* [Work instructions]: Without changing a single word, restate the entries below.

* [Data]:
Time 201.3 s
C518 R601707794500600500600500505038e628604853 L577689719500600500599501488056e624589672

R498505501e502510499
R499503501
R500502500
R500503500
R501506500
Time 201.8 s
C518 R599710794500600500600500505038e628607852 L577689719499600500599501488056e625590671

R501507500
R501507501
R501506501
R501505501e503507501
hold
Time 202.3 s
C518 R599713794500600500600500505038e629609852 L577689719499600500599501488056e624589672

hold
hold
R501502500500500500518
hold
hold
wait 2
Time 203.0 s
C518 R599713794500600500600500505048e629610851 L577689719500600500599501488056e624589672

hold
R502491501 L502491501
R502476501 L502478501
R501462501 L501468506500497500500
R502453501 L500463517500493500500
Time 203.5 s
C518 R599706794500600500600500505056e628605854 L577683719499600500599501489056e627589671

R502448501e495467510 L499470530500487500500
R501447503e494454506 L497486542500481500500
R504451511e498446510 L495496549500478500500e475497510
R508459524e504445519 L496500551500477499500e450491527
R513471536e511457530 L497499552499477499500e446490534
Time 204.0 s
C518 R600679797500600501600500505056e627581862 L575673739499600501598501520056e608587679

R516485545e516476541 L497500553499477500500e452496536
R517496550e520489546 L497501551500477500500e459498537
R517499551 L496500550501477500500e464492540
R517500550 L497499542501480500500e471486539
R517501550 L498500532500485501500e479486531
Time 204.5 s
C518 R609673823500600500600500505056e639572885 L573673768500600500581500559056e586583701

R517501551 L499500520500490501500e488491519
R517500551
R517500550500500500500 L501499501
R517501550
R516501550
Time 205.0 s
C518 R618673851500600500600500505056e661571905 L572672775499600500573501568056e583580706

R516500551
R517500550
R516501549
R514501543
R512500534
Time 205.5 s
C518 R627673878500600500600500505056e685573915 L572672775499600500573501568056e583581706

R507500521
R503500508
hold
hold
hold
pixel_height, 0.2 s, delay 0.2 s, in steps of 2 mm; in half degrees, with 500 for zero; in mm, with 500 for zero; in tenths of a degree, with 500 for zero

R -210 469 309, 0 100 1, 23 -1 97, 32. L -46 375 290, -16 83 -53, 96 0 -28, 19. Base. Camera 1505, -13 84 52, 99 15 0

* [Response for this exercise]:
Time 201.3 s
C518 R601707794500600500600500505038e628604853 L577689719500600500599501488056e624589672

R498505501e502510499
R499503501
R500502500
R500503500
R501506500
Time 201.8 s
C518 R599710794500600500600500505038e628607852 L577689719499600500599501488056e625590671

R501507500
R501507501
R501506501
R501505501e503507501
hold
Time 202.3 s
C518 R599713794500600500600500505038e629609852 L577689719499600500599501488056e624589672

hold
hold
R501502500500500500518
hold
hold
wait 2
Time 203.0 s
C518 R599713794500600500600500505048e629610851 L577689719500600500599501488056e624589672

hold
R502491501 L502491501
R502476501 L502478501
R501462501 L501468506500497500500
R502453501 L500463517500493500500
Time 203.5 s
C518 R599706794500600500600500505056e628605854 L577683719499600500599501489056e627589671

R502448501e495467510 L499470530500487500500
R501447503e494454506 L497486542500481500500
R504451511e498446510 L495496549500478500500e475497510
R508459524e504445519 L496500551500477499500e450491527
R513471536e511457530 L497499552499477499500e446490534
Time 204.0 s
C518 R600679797500600501600500505056e627581862 L575673739499600501598501520056e608587679

R516485545e516476541 L497500553499477500500e452496536
R517496550e520489546 L497501551500477500500e459498537
R517499551 L496500550501477500500e464492540
R517500550 L497499542501480500500e471486539
R517501550 L498500532500485501500e479486531
Time 204.5 s
C518 R609673823500600500600500505056e639572885 L573673768500600500581500559056e586583701

R517501551 L499500520500490501500e488491519
R517500551
R517500550500500500500 L501499501
R517501550
R516501550
Time 205.0 s
C518 R618673851500600500600500505056e661571905 L572672775499600500573501568056e583580706

R516500551
R517500550
R516501549
R514501543
R512500534
Time 205.5 s
C518 R627673878500600500600500505056e685573915 L572672775499600500573501568056e583581706

R507500521
R503500508
hold
hold
hold
pixel_height, 0.2 s, delay 0.2 s, in steps of 2 mm; in half degrees, with 500 for zero; in mm, with 500 for zero; in tenths of a degree, with 500 for zero

R -210 469 309, 0 100 1, 23 -1 97, 32. L -46 375 290, -16 83 -53, 96 0 -28, 19. Base. Camera 1505, -13 84 52, 99 15 0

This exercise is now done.